The play begins with Lopakhin obsessed with the thought of saving the cherry orchard, but in the end everything turns out wrong: he did not save the orchard for Ranevskaya as he wanted, and his luck turns into a mockery of his best hopes. The hero himself cannot understand why this is so, and none of those around him could explain it.

In a word, it is with Lopakhin that one of the long-standing and main themes of Chekhov’s work enters into the play - hostility, unbearable complexity, the incomprehensibility of life for an ordinary (“average”) Russian person, no matter who he is (remember Ionia). In the image of Lopakhin, Chekhov remained faithful to this theme to the end. This is one of the heroes standing on the main line of Chekhov's work, being related to many of the characters in the writer's previous works.

SYMBOLISM.“The distant, as if from the sky, sound of a broken string, fading, sad,” the sound of an ax announcing the death of the garden, as well as the image of the cherry orchard itself, were perceived by contemporaries as deep and meaningful symbols.

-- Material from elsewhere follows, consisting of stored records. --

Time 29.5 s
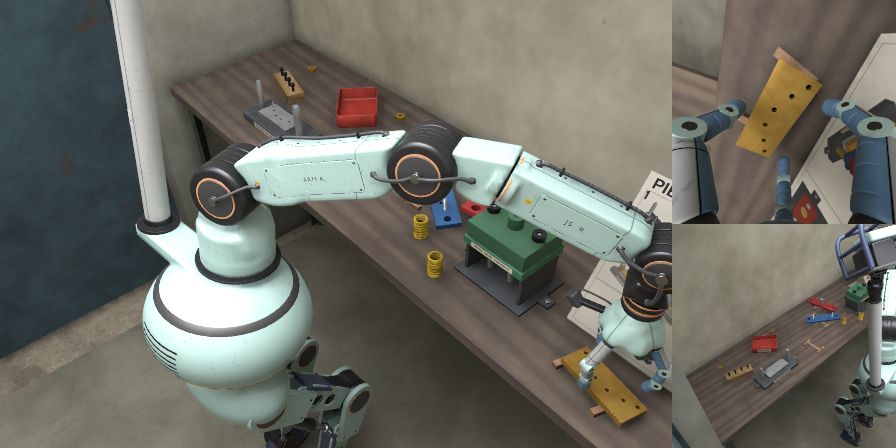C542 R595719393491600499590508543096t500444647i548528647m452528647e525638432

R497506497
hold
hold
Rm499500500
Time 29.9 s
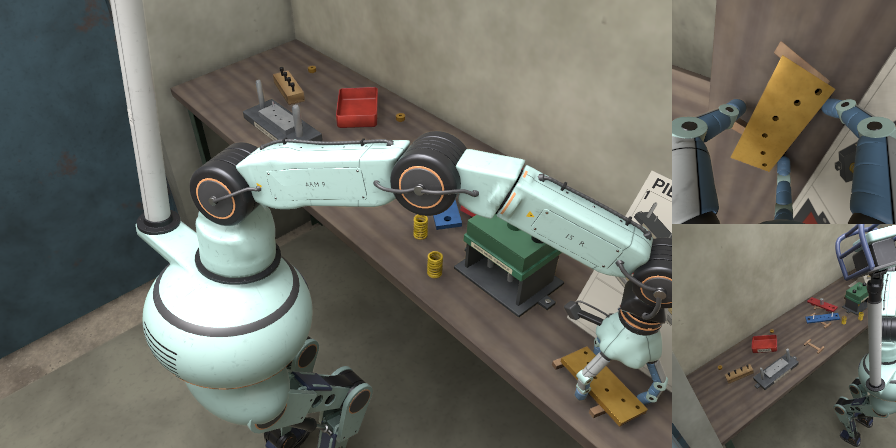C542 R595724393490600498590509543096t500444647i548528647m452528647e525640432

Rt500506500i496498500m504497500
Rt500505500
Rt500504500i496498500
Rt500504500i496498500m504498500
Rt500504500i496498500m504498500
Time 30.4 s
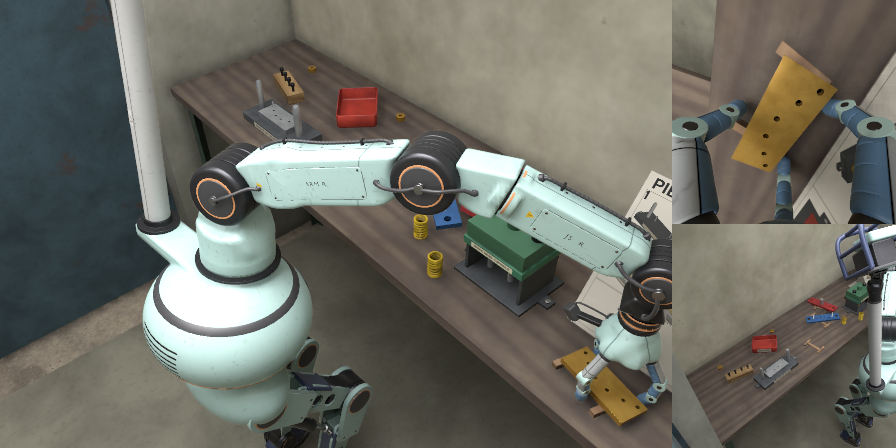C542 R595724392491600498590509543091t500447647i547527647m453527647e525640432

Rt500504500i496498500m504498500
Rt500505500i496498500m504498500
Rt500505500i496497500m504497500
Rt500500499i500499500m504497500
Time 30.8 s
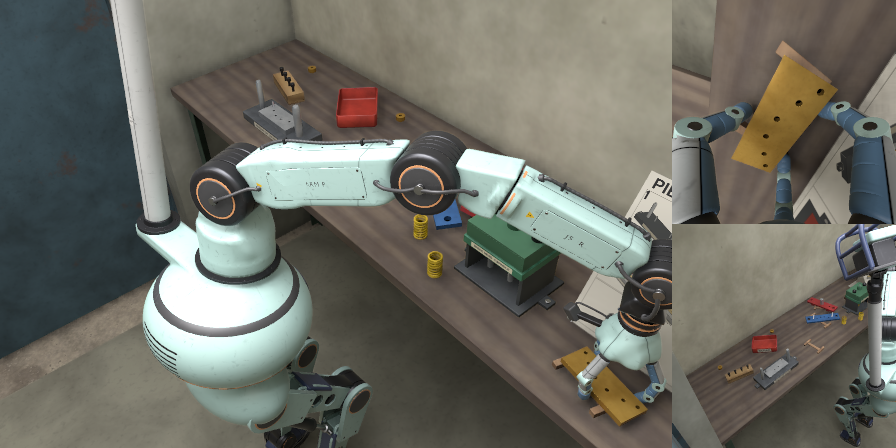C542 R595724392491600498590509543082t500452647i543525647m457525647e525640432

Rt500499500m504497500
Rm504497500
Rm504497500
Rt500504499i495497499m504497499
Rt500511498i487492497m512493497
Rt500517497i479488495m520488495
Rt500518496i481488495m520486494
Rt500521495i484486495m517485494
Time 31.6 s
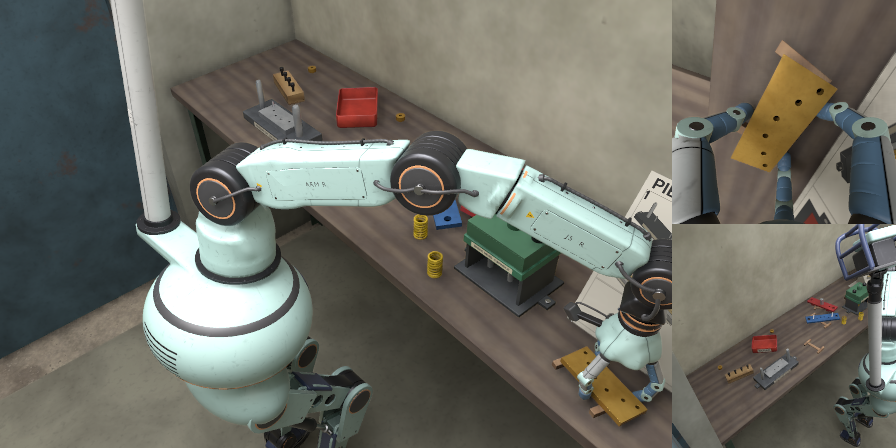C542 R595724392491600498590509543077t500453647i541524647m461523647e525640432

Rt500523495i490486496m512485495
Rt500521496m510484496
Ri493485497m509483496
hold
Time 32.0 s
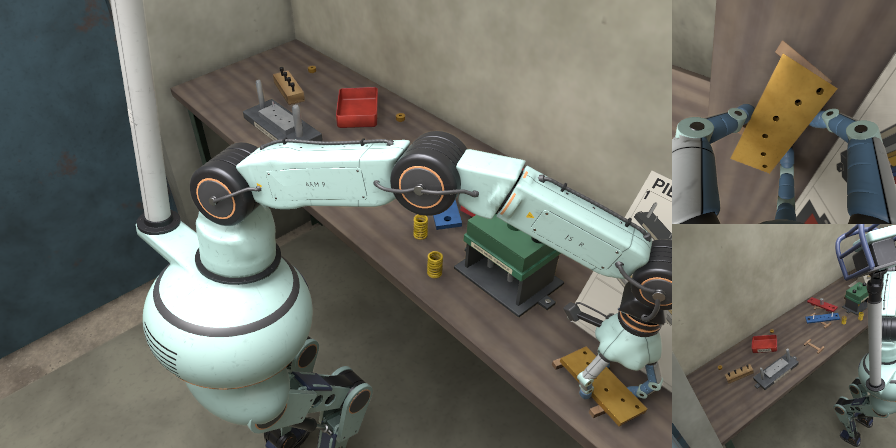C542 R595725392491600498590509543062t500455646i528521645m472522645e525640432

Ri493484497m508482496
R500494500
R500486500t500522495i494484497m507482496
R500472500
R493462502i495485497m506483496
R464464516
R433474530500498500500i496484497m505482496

Chekhov's symbolism differs from the concept of symbol in works of art and theories of symbolism. He even has the most mysterious sound - not from the sky, but “as if from the sky.” The point is not only that Chekhov leaves the possibility of a real explanation (“... somewhere in the mines a tub fell off. But somewhere very far away”). The heroes explain the origin of sound, perhaps incorrectly, but the unreal, mystical is not required here. There is a mystery, but it is a mystery generated by an earthly reason, although unknown to the heroes or misunderstood by them, not fully realized.

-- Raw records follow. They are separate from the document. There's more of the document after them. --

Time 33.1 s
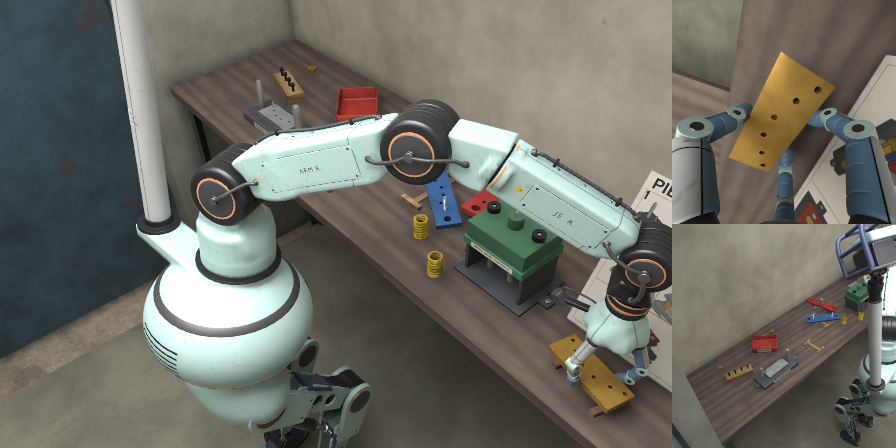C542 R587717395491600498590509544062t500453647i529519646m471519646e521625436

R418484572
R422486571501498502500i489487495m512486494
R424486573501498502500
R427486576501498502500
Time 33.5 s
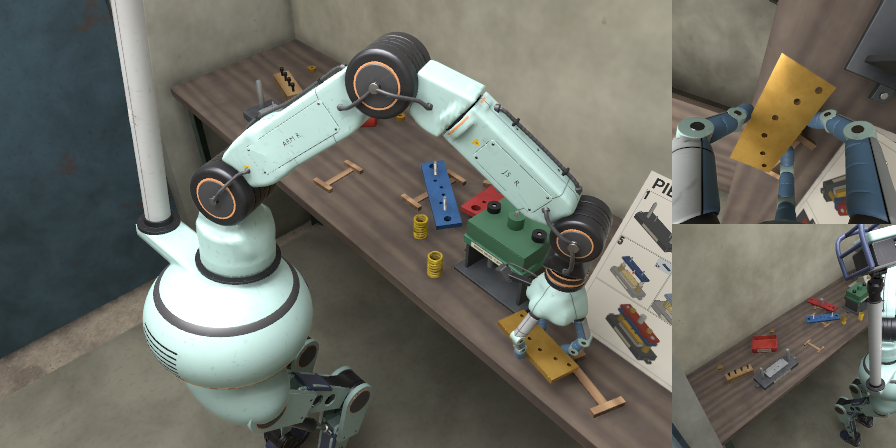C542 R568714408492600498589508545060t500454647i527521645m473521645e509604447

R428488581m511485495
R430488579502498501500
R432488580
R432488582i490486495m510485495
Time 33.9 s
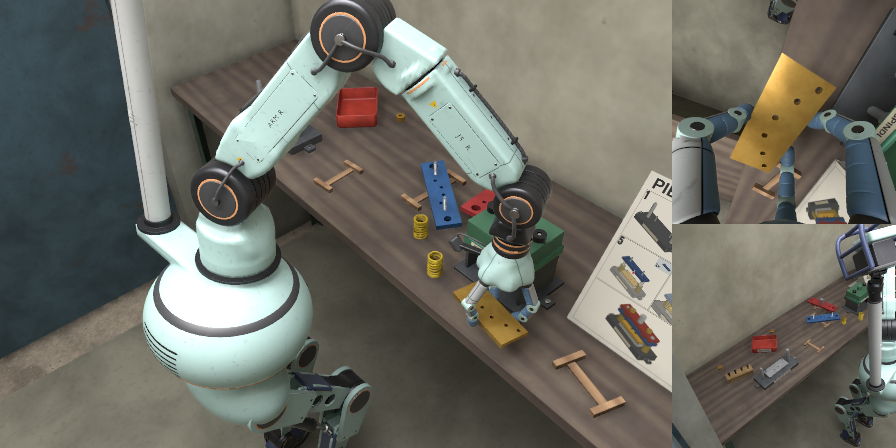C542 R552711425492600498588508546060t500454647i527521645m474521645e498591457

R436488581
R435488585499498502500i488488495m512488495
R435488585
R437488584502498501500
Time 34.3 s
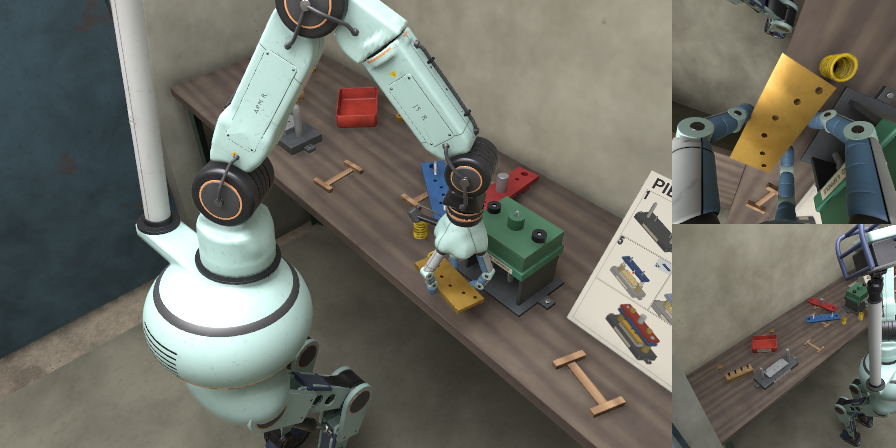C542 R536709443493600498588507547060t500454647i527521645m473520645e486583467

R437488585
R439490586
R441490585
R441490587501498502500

The Cherry Orchard and its death are symbolically polysemantic and cannot be reduced to visible reality, but there is no mystical or surreal content here. Chekhov's symbols expand horizons, but do not lead away from the earthly. The very degree of mastery and comprehension of the everyday in Chekhov’s works is such that the existential, the general and the eternal shine through in them.

The mysterious sound, mentioned twice in “The Cherry Orchard,” was actually heard by Chekhov in childhood. But, in addition to the real predecessor, we can also recall one literary predecessor. This is the sound that the boys heard in Turgenev’s story “Bezhin Meadow”. This parallel is reminded by the similarity of the situation in which an incomprehensible sound is heard, and the mood that it evokes in the characters of the story and the play: someone shudders and gets scared, someone thinks, someone reacts calmly and judiciously.

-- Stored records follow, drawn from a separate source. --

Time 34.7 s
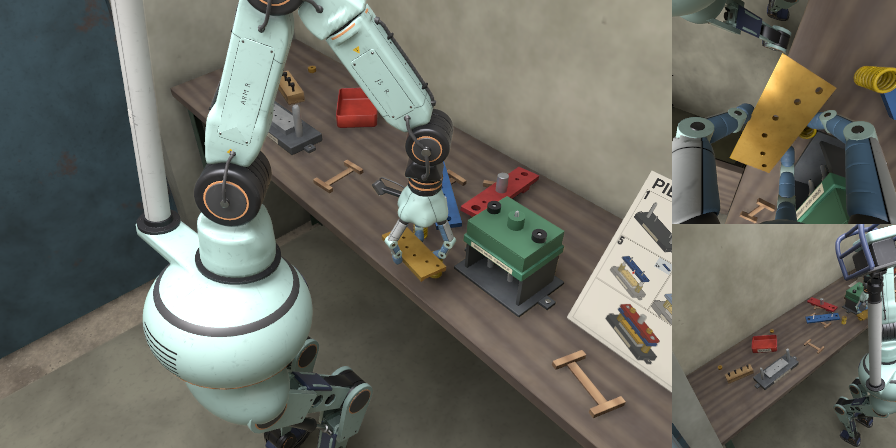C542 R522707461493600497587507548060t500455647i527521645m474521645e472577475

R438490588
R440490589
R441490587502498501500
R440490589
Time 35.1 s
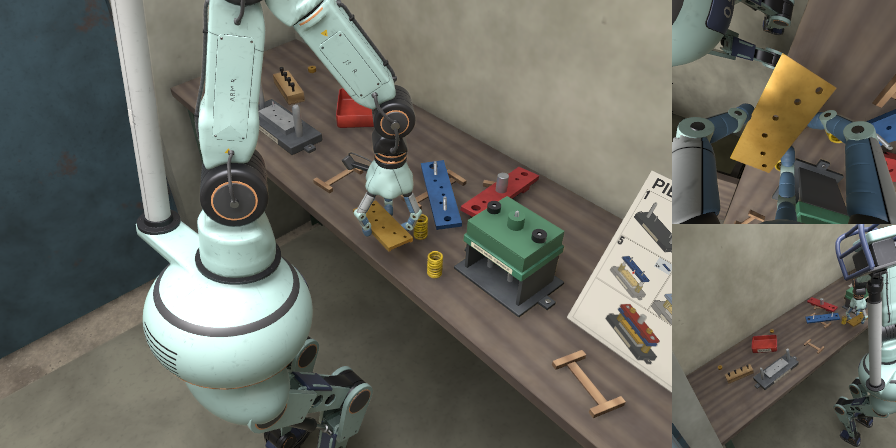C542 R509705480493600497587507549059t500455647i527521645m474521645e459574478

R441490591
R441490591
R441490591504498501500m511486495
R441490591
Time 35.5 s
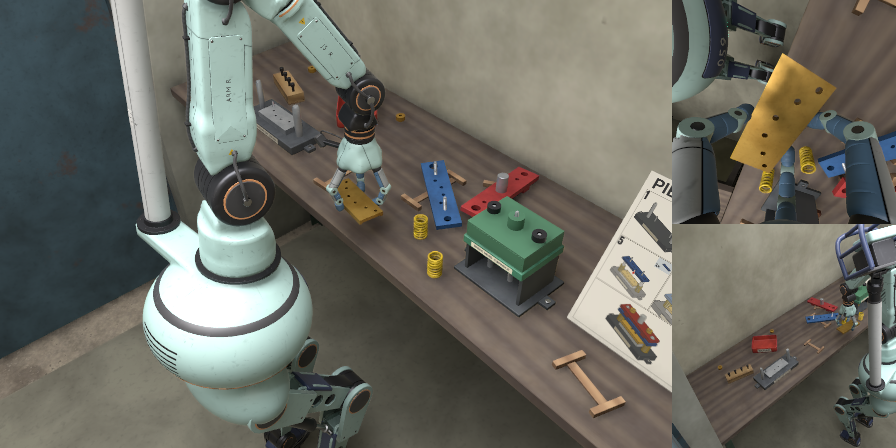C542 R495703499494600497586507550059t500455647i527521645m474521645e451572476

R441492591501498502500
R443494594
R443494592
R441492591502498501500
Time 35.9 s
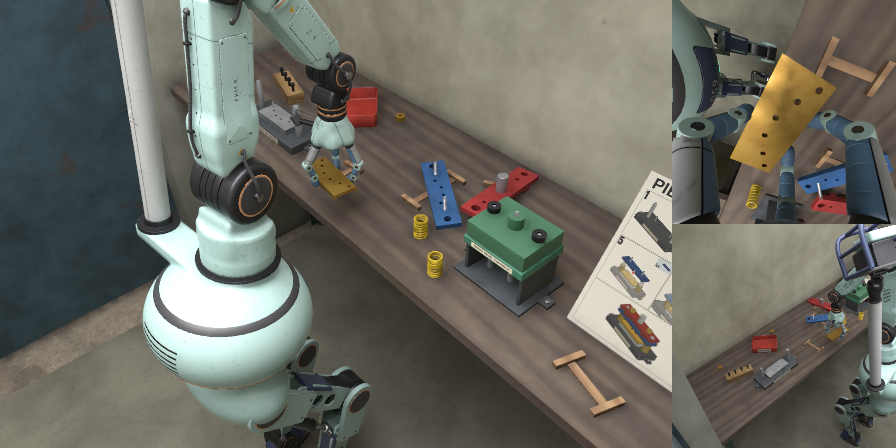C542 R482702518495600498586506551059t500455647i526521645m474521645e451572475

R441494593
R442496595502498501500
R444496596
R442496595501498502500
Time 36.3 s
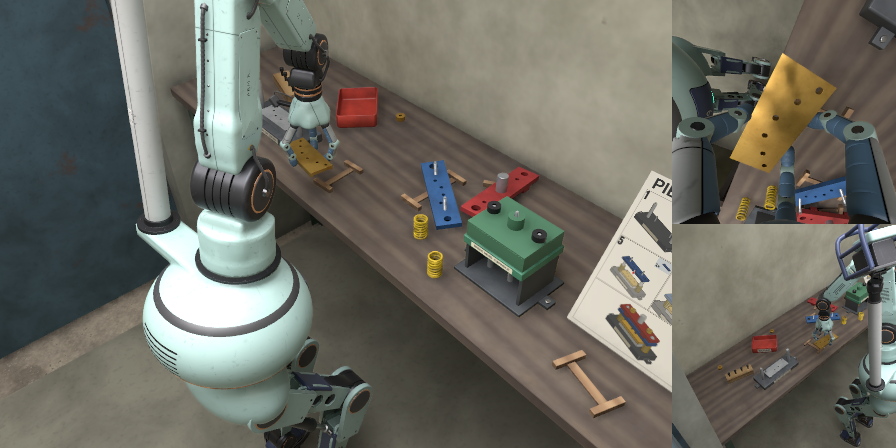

Turgenev's sound in “The Cherry Orchard” acquired new shades and became like the sound of a broken string. In Chekhov's last play, it combined the symbolism of life and homeland, Russia: a reminder of its immensity and the time passing over it, of something familiar, eternally resounding over the Russian expanses, accompanying the countless comings and goings of ever new generations.

In his last play, Chekhov captured the state of Russian society when there was only a step left from general disunity, listening only to oneself to the final collapse and general hostility. He urged not to be deluded by one’s own idea of ​​truth, not to absolutize many “truths” that actually turn into “false ideas”, to realize everyone’s guilt, everyone’s responsibility for the general course of things. In Chekhov's depiction of Russian historical problems humanity saw problems affecting all people at any time, in any society.